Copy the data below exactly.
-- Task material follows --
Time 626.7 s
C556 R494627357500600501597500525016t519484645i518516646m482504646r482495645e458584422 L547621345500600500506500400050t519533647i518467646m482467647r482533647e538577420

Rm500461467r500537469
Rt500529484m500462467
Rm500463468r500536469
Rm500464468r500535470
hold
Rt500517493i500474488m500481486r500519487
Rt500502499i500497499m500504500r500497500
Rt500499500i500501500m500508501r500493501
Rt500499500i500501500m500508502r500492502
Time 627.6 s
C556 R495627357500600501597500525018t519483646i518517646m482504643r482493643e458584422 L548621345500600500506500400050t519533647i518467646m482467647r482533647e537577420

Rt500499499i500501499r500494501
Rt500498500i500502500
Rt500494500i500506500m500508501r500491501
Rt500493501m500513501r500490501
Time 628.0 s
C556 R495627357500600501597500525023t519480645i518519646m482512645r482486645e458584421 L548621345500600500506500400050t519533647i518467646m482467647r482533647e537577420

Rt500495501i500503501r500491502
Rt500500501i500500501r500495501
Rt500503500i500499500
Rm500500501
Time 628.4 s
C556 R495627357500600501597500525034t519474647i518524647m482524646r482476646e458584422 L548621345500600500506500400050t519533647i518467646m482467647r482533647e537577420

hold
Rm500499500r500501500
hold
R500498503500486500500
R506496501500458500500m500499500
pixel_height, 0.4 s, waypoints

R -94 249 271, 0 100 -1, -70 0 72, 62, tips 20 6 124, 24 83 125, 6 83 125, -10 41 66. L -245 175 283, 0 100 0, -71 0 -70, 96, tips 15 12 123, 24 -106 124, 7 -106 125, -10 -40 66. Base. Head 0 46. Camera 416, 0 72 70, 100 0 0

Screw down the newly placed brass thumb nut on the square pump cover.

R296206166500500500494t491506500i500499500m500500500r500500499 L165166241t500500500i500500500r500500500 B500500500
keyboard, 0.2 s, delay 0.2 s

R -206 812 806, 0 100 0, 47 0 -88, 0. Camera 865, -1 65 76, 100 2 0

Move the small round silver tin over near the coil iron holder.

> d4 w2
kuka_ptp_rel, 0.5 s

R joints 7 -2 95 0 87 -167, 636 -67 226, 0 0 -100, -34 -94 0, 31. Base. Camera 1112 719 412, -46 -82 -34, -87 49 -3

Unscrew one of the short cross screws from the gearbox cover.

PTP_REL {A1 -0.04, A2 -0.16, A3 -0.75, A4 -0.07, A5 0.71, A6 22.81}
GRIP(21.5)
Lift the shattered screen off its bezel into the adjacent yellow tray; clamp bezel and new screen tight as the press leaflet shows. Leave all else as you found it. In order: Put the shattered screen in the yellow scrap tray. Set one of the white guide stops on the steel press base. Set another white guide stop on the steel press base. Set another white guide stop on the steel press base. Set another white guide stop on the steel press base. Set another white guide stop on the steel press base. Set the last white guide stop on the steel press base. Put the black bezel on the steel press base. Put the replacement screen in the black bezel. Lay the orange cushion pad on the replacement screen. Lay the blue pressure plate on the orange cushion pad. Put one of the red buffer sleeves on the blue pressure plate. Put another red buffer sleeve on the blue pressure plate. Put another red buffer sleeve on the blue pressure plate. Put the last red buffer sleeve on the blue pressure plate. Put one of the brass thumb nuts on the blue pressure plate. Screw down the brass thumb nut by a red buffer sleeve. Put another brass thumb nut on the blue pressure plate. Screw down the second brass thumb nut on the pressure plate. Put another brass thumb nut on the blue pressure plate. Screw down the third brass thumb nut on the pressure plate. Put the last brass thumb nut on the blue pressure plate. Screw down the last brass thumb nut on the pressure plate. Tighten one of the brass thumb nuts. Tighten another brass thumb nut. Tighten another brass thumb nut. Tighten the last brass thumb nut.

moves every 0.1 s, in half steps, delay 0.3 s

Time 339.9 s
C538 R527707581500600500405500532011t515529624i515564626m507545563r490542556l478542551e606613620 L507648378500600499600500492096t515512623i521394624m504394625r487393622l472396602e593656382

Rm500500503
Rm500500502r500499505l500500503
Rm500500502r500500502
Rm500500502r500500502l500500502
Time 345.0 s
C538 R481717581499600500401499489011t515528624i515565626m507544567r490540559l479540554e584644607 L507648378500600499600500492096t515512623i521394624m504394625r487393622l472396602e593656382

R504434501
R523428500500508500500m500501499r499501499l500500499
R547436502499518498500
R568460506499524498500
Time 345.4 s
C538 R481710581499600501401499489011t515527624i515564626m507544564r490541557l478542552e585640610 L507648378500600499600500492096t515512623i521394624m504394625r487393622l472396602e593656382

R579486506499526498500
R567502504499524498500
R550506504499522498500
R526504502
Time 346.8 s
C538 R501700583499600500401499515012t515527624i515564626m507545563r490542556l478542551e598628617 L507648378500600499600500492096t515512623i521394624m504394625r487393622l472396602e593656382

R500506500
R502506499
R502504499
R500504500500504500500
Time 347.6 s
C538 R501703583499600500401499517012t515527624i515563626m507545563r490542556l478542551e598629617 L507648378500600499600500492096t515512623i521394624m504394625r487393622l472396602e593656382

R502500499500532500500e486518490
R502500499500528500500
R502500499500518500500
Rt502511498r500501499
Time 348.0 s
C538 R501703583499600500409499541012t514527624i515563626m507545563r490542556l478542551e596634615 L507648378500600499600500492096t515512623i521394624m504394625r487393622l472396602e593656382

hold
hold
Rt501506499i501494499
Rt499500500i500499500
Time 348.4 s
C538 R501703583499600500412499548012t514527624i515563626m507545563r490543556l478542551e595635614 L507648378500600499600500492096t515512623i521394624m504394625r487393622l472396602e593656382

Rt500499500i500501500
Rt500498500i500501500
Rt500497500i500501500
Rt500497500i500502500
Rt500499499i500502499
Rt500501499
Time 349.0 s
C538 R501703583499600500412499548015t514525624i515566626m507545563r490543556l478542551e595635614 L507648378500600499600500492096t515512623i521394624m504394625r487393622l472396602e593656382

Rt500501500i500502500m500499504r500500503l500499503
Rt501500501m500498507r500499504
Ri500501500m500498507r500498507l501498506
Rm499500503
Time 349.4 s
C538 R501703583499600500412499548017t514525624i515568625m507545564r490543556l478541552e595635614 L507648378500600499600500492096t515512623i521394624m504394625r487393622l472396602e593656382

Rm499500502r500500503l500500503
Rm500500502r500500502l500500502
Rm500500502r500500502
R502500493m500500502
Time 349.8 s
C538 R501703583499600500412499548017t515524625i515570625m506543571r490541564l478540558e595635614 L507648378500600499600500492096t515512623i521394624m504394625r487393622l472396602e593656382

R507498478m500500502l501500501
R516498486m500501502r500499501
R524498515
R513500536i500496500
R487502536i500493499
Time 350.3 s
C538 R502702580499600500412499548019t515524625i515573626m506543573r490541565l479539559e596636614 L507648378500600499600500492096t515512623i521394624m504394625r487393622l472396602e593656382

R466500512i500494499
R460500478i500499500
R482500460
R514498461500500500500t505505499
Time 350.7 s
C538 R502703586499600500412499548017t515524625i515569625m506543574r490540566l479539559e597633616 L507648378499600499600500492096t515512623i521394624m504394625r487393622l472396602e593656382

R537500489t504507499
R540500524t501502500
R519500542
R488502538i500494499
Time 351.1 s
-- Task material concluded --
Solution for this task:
Time 626.7 s
C556 R494627357500600501597500525016t519484645i518516646m482504646r482495645e458584422 L547621345500600500506500400050t519533647i518467646m482467647r482533647e538577420

Rm500461467r500537469
Rt500529484m500462467
Rm500463468r500536469
Rm500464468r500535470
hold
Rt500517493i500474488m500481486r500519487
Rt500502499i500497499m500504500r500497500
Rt500499500i500501500m500508501r500493501
Rt500499500i500501500m500508502r500492502
Time 627.6 s
C556 R495627357500600501597500525018t519483646i518517646m482504643r482493643e458584422 L548621345500600500506500400050t519533647i518467646m482467647r482533647e537577420

Rt500499499i500501499r500494501
Rt500498500i500502500
Rt500494500i500506500m500508501r500491501
Rt500493501m500513501r500490501
Time 628.0 s
C556 R495627357500600501597500525023t519480645i518519646m482512645r482486645e458584421 L548621345500600500506500400050t519533647i518467646m482467647r482533647e537577420

Rt500495501i500503501r500491502
Rt500500501i500500501r500495501
Rt500503500i500499500
Rm500500501
Time 628.4 s
C556 R495627357500600501597500525034t519474647i518524647m482524646r482476646e458584422 L548621345500600500506500400050t519533647i518467646m482467647r482533647e537577420

hold
Rm500499500r500501500
hold
R500498503500486500500
R506496501500458500500m500499500
pixel_height, 0.4 s, waypoints

R -94 249 271, 0 100 -1, -70 0 72, 62, tips 20 6 124, 24 83 125, 6 83 125, -10 41 66. L -245 175 283, 0 100 0, -71 0 -70, 96, tips 15 12 123, 24 -106 124, 7 -106 125, -10 -40 66. Base. Head 0 46. Camera 416, 0 72 70, 100 0 0

Screw down the newly placed brass thumb nut on the square pump cover.

R296206166500500500494t491506500i500499500m500500500r500500499 L165166241t500500500i500500500r500500500 B500500500
keyboard, 0.2 s, delay 0.2 s

R -206 812 806, 0 100 0, 47 0 -88, 0. Camera 865, -1 65 76, 100 2 0

Move the small round silver tin over near the coil iron holder.

> d4 w2
kuka_ptp_rel, 0.5 s

R joints 7 -2 95 0 87 -167, 636 -67 226, 0 0 -100, -34 -94 0, 31. Base. Camera 1112 719 412, -46 -82 -34, -87 49 -3

Unscrew one of the short cross screws from the gearbox cover.

PTP_REL {A1 -0.04, A2 -0.16, A3 -0.75, A4 -0.07, A5 0.71, A6 22.81}
GRIP(21.5)
Lift the shattered screen off its bezel into the adjacent yellow tray; clamp bezel and new screen tight as the press leaflet shows. Leave all else as you found it. In order: Put the shattered screen in the yellow scrap tray. Set one of the white guide stops on the steel press base. Set another white guide stop on the steel press base. Set another white guide stop on the steel press base. Set another white guide stop on the steel press base. Set another white guide stop on the steel press base. Set the last white guide stop on the steel press base. Put the black bezel on the steel press base. Put the replacement screen in the black bezel. Lay the orange cushion pad on the replacement screen. Lay the blue pressure plate on the orange cushion pad. Put one of the red buffer sleeves on the blue pressure plate. Put another red buffer sleeve on the blue pressure plate. Put another red buffer sleeve on the blue pressure plate. Put the last red buffer sleeve on the blue pressure plate. Put one of the brass thumb nuts on the blue pressure plate. Screw down the brass thumb nut by a red buffer sleeve. Put another brass thumb nut on the blue pressure plate. Screw down the second brass thumb nut on the pressure plate. Put another brass thumb nut on the blue pressure plate. Screw down the third brass thumb nut on the pressure plate. Put the last brass thumb nut on the blue pressure plate. Screw down the last brass thumb nut on the pressure plate. Tighten one of the brass thumb nuts. Tighten another brass thumb nut. Tighten another brass thumb nut. Tighten the last brass thumb nut.

moves every 0.1 s, in half steps, delay 0.3 s

Time 339.9 s
C538 R527707581500600500405500532011t515529624i515564626m507545563r490542556l478542551e606613620 L507648378500600499600500492096t515512623i521394624m504394625r487393622l472396602e593656382

Rm500500503
Rm500500502r500499505l500500503
Rm500500502r500500502
Rm500500502r500500502l500500502
Time 345.0 s
C538 R481717581499600500401499489011t515528624i515565626m507544567r490540559l479540554e584644607 L507648378500600499600500492096t515512623i521394624m504394625r487393622l472396602e593656382

R504434501
R523428500500508500500m500501499r499501499l500500499
R547436502499518498500
R568460506499524498500
Time 345.4 s
C538 R481710581499600501401499489011t515527624i515564626m507544564r490541557l478542552e585640610 L507648378500600499600500492096t515512623i521394624m504394625r487393622l472396602e593656382

R579486506499526498500
R567502504499524498500
R550506504499522498500
R526504502
Time 346.8 s
C538 R501700583499600500401499515012t515527624i515564626m507545563r490542556l478542551e598628617 L507648378500600499600500492096t515512623i521394624m504394625r487393622l472396602e593656382

R500506500
R502506499
R502504499
R500504500500504500500
Time 347.6 s
C538 R501703583499600500401499517012t515527624i515563626m507545563r490542556l478542551e598629617 L507648378500600499600500492096t515512623i521394624m504394625r487393622l472396602e593656382

R502500499500532500500e486518490
R502500499500528500500
R502500499500518500500
Rt502511498r500501499
Time 348.0 s
C538 R501703583499600500409499541012t514527624i515563626m507545563r490542556l478542551e596634615 L507648378500600499600500492096t515512623i521394624m504394625r487393622l472396602e593656382

hold
hold
Rt501506499i501494499
Rt499500500i500499500
Time 348.4 s
C538 R501703583499600500412499548012t514527624i515563626m507545563r490543556l478542551e595635614 L507648378500600499600500492096t515512623i521394624m504394625r487393622l472396602e593656382

Rt500499500i500501500
Rt500498500i500501500
Rt500497500i500501500
Rt500497500i500502500
Rt500499499i500502499
Rt500501499
Time 349.0 s
C538 R501703583499600500412499548015t514525624i515566626m507545563r490543556l478542551e595635614 L507648378500600499600500492096t515512623i521394624m504394625r487393622l472396602e593656382

Rt500501500i500502500m500499504r500500503l500499503
Rt501500501m500498507r500499504
Ri500501500m500498507r500498507l501498506
Rm499500503
Time 349.4 s
C538 R501703583499600500412499548017t514525624i515568625m507545564r490543556l478541552e595635614 L507648378500600499600500492096t515512623i521394624m504394625r487393622l472396602e593656382

Rm499500502r500500503l500500503
Rm500500502r500500502l500500502
Rm500500502r500500502
R502500493m500500502
Time 349.8 s
C538 R501703583499600500412499548017t515524625i515570625m506543571r490541564l478540558e595635614 L507648378500600499600500492096t515512623i521394624m504394625r487393622l472396602e593656382

R507498478m500500502l501500501
R516498486m500501502r500499501
R524498515
R513500536i500496500
R487502536i500493499
Time 350.3 s
C538 R502702580499600500412499548019t515524625i515573626m506543573r490541565l479539559e596636614 L507648378500600499600500492096t515512623i521394624m504394625r487393622l472396602e593656382

R466500512i500494499
R460500478i500499500
R482500460
R514498461500500500500t505505499
Time 350.7 s
C538 R502703586499600500412499548017t515524625i515569625m506543574r490540566l479539559e597633616 L507648378499600499600500492096t515512623i521394624m504394625r487393622l472396602e593656382

R537500489t504507499
R540500524t501502500
R519500542
R488502538i500494499
Time 351.1 s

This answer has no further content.